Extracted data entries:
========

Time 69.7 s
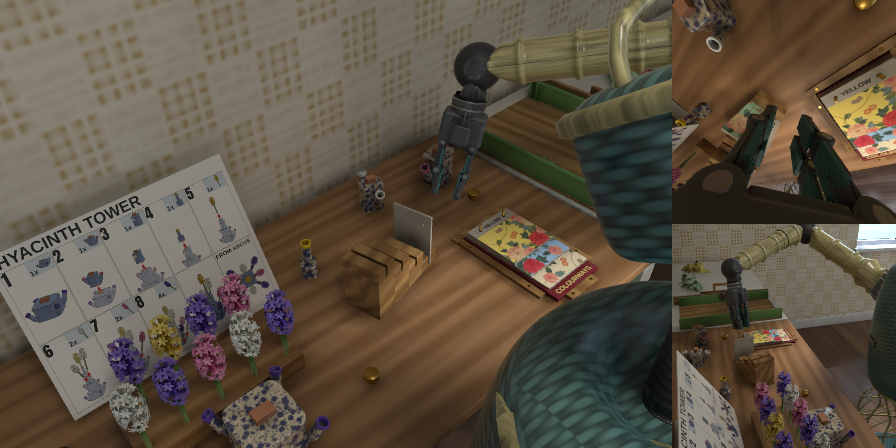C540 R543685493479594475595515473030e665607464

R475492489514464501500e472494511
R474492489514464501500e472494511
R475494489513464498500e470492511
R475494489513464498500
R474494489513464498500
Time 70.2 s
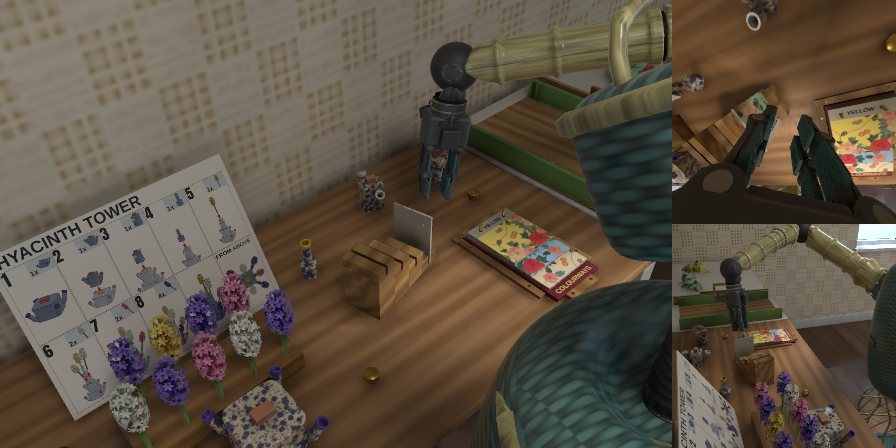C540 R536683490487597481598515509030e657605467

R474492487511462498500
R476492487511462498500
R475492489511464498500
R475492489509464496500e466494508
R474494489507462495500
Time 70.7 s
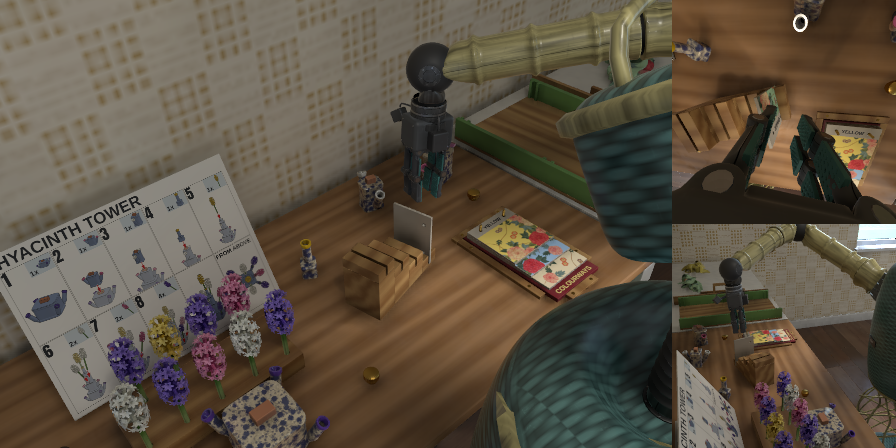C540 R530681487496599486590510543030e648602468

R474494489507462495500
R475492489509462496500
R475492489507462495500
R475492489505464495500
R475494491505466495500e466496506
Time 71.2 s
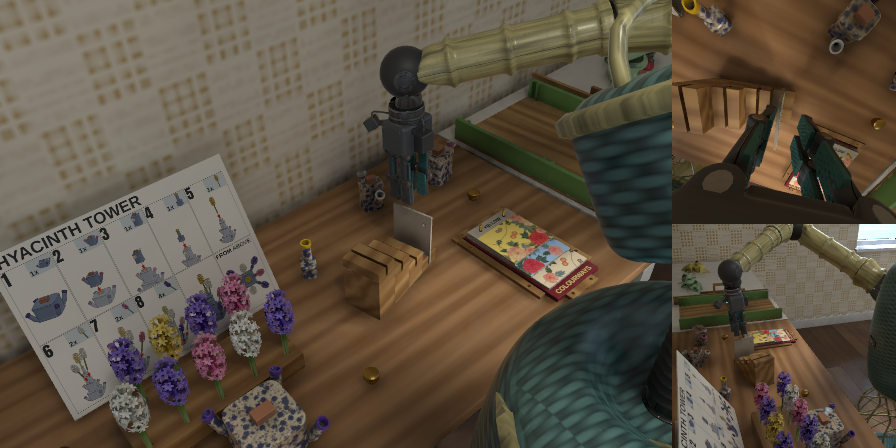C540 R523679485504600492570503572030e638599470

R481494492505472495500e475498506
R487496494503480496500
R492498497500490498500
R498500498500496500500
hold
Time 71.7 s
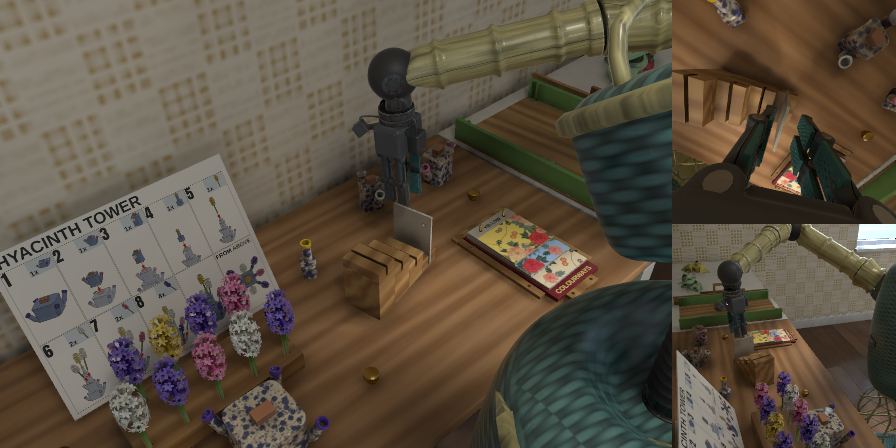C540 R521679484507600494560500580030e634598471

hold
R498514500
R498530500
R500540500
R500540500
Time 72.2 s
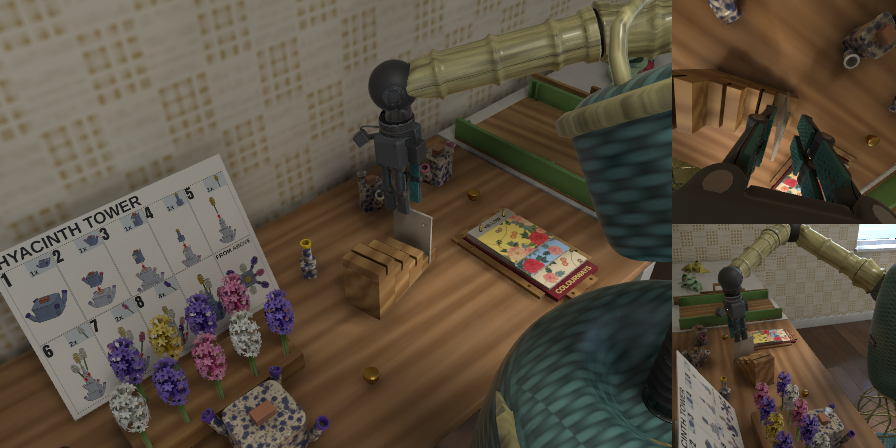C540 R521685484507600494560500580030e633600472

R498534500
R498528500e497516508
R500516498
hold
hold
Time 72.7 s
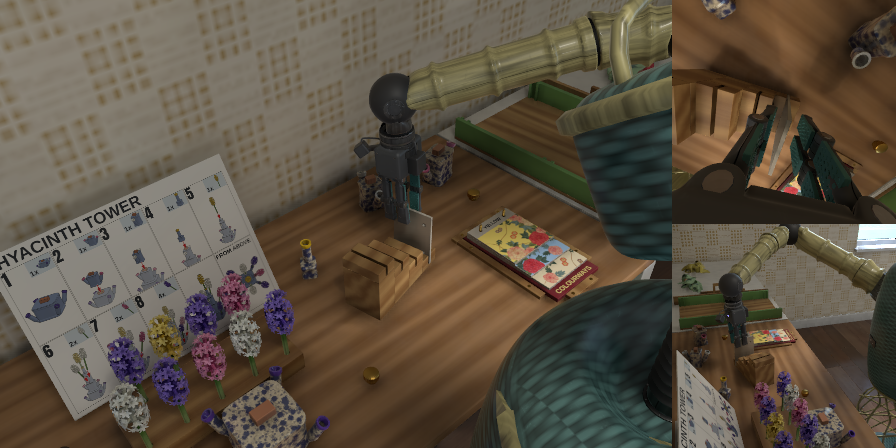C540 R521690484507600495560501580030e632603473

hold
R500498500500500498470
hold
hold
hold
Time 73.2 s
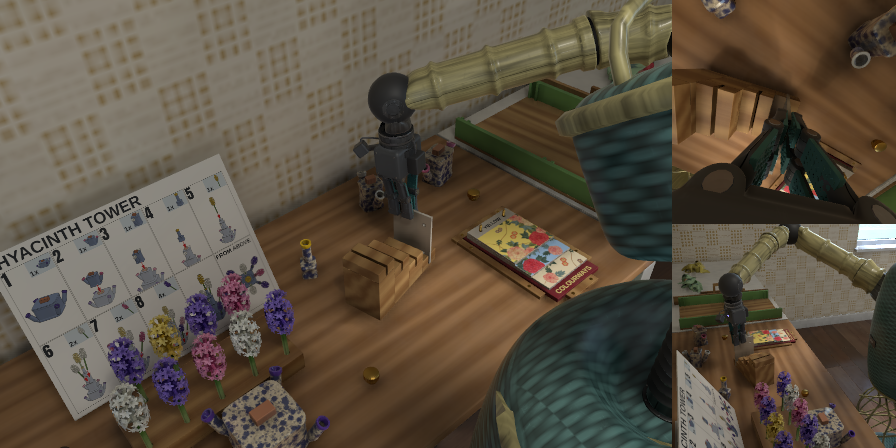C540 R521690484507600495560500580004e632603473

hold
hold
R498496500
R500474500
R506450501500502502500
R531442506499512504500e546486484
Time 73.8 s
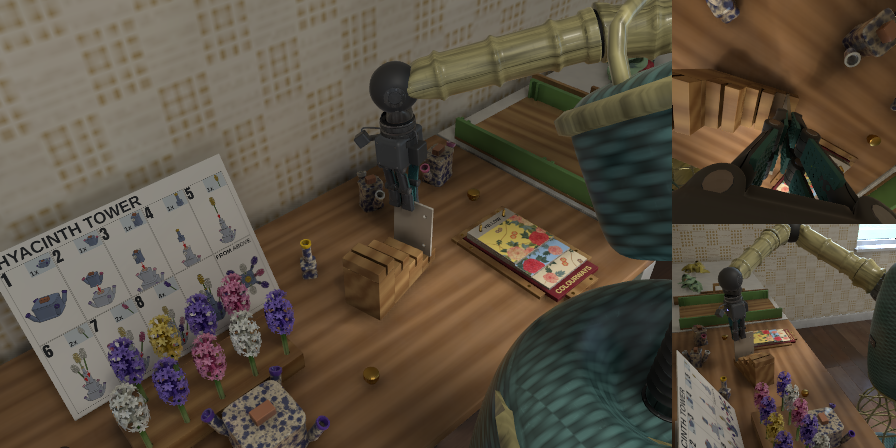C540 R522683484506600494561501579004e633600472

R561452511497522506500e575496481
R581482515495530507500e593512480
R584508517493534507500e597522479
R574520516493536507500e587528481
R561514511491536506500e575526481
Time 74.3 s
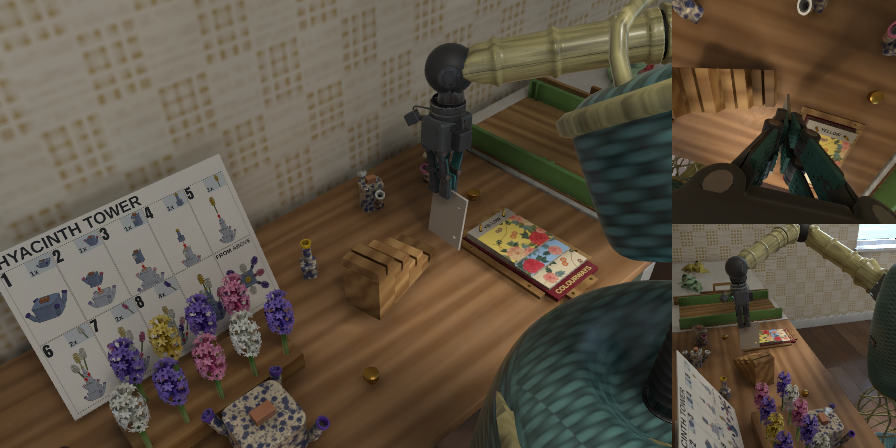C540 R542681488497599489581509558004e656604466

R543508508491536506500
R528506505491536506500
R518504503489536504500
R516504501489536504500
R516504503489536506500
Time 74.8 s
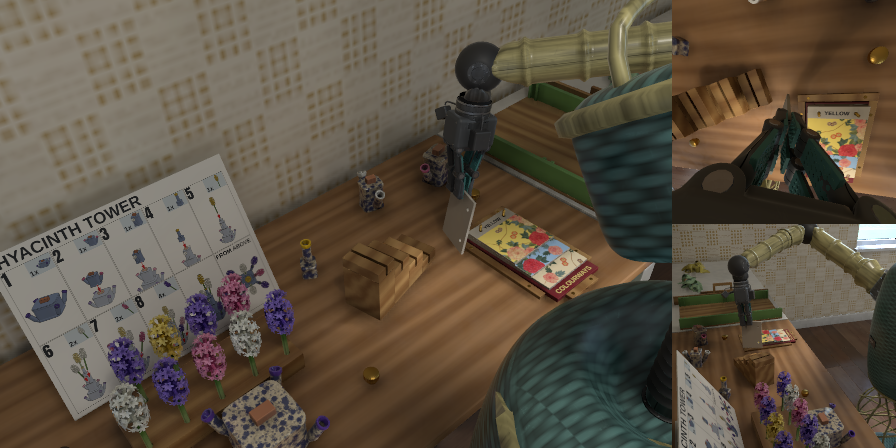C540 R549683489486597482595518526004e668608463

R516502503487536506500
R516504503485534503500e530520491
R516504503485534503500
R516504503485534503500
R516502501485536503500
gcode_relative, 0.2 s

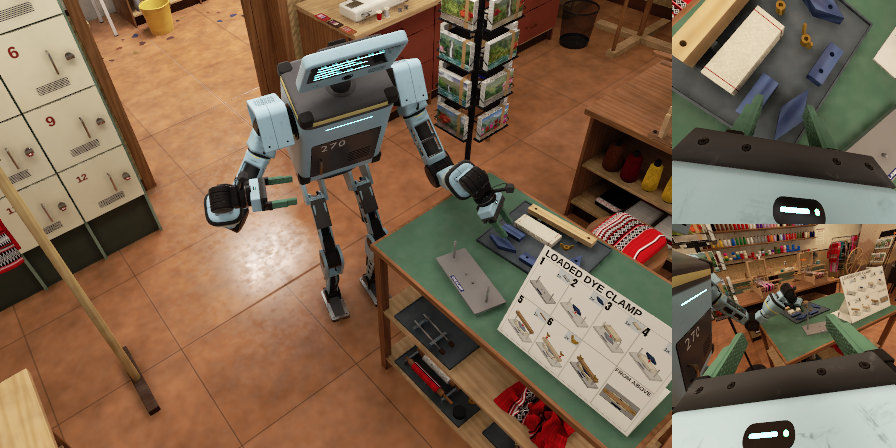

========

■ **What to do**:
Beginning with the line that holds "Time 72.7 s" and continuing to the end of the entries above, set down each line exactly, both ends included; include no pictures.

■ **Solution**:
Time 72.7 s
C540 R521690484507600495560501580030e632603473

hold
R500498500500500498470
hold
hold
hold
Time 73.2 s
C540 R521690484507600495560500580004e632603473

hold
hold
R498496500
R500474500
R506450501500502502500
R531442506499512504500e546486484
Time 73.8 s
C540 R522683484506600494561501579004e633600472

R561452511497522506500e575496481
R581482515495530507500e593512480
R584508517493534507500e597522479
R574520516493536507500e587528481
R561514511491536506500e575526481
Time 74.3 s
C540 R542681488497599489581509558004e656604466

R543508508491536506500
R528506505491536506500
R518504503489536504500
R516504501489536504500
R516504503489536506500
Time 74.8 s
C540 R549683489486597482595518526004e668608463

R516502503487536506500
R516504503485534503500e530520491
R516504503485534503500
R516504503485534503500
R516502501485536503500
gcode_relative, 0.2 s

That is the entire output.